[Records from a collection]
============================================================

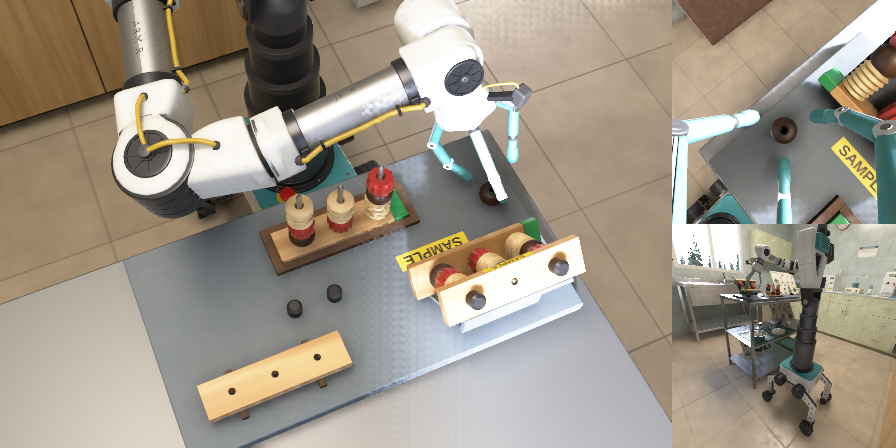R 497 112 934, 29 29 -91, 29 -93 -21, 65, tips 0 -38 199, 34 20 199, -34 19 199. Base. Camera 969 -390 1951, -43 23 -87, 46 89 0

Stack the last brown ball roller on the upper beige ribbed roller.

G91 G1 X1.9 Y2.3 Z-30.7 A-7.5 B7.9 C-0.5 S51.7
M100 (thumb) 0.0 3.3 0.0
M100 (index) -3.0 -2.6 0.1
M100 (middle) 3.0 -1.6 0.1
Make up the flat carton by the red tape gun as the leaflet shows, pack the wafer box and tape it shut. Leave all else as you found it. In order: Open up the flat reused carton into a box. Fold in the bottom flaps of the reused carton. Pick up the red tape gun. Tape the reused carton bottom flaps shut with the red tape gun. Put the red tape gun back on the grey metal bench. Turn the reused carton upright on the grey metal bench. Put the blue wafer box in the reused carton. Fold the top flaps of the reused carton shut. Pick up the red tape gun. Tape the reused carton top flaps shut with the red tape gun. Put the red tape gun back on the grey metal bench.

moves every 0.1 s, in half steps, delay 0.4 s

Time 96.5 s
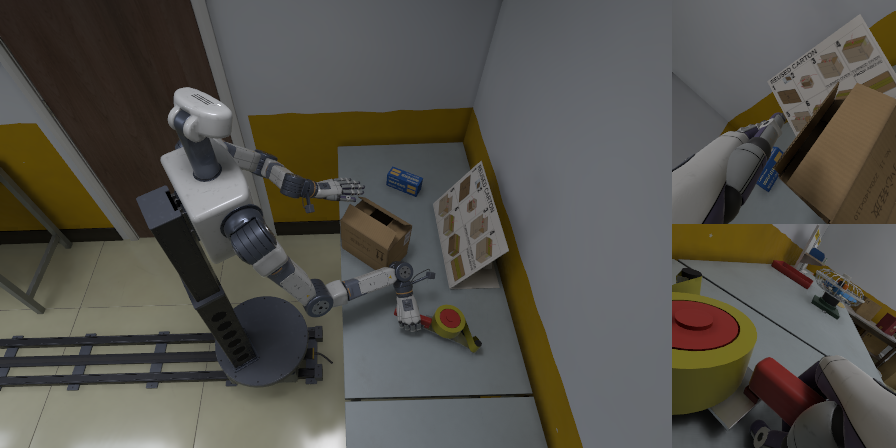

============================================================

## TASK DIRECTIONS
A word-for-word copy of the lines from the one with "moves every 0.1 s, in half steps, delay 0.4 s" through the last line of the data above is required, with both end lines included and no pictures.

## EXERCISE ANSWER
moves every 0.1 s, in half steps, delay 0.4 s

Time 96.5 s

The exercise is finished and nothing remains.